Durch den Kauf des Holzhauses ist Krystian Burczek nicht ganz weg aus Niesky. Der historische Lebensmittelladen, der „Holzkonsum” stammt, wie viele weitere Holzbauten der Moderne in Niesky, von der Firma Christoph & Unmack – Europas größter und damals innovativster Firma für industriell vorgefertigte Holzbauten. Auf der Fassade des Gebäudes ist noch das Wort „Lebensmitte“ zu lesen. Es ist unter einem entfernten Schild erhalten geblieben. Von dem Wort „Lebensmittel“ ist mit der Zeit das letzte „l“ abgefallen und zu lesen blieb nun das Wort „Lebensmitte“. Für Burczek sei es ein Wink mit dem Zaunpfahl; er ließ es nicht überstreichen, denn er wolle dieses Gebäude zur Lebensmitte der Nieskyer etablieren. Er hofft, dass die Ausstellung „Stillgeschwiegen“ die Menschen zum Nachdenken bringt und nicht, wie in Stefan Heyms „Geschichte vom Buch der sieben Siegel“ endet, in der ein Mann im Sand schreibt und alles, was er aufschreibt, vom Wind verweht wird.

Erinnerungen werden wach: Carmen Bötig tauscht sich mit ihrer Freundin Birgit Balzer aus.
Fotos: K. Kandzia

Aus dieser Erzählung zitiert Dr. Jens Baumann, Beauftragter für Vertriebene und Aussiedlerfragen im Freistaat Sachsen bei der Eröffnung: „Der Mensch verwischt selbst die Lehren des Lebens, die Buchseiten, in denen es darum geht, wie vermeiden wir Kriege und menschliche Tragödien“, sagt er.
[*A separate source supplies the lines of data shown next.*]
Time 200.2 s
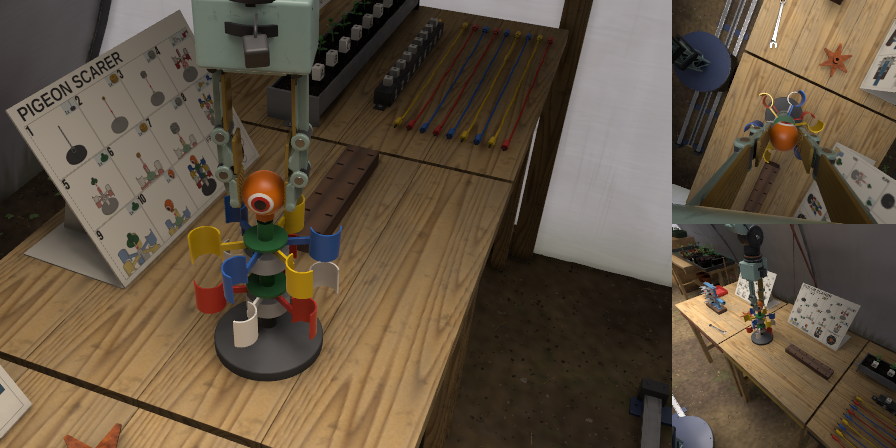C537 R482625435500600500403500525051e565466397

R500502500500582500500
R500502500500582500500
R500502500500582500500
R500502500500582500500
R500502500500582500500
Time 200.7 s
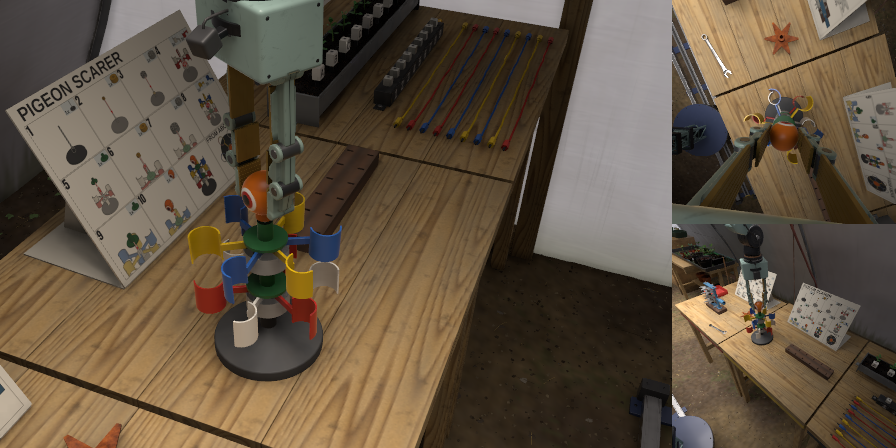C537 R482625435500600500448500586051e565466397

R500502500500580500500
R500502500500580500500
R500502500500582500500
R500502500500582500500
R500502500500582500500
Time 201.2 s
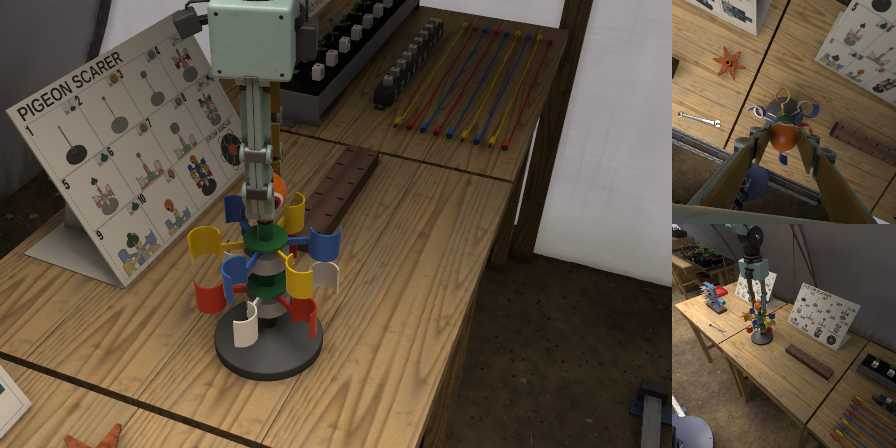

Die Wanderausstellung „Stillgeschwiegen“ im Holzkonsum Niesky in der Konrad-Wachsmann-Straße 32 kann bis zum 29. September besichtigt werden. Der Eintritt ist frei, Anmeldung im Museum Niesky, Telefon (03588) 22 397 93 oder (03588) 25 600, E-Mail: [email protected].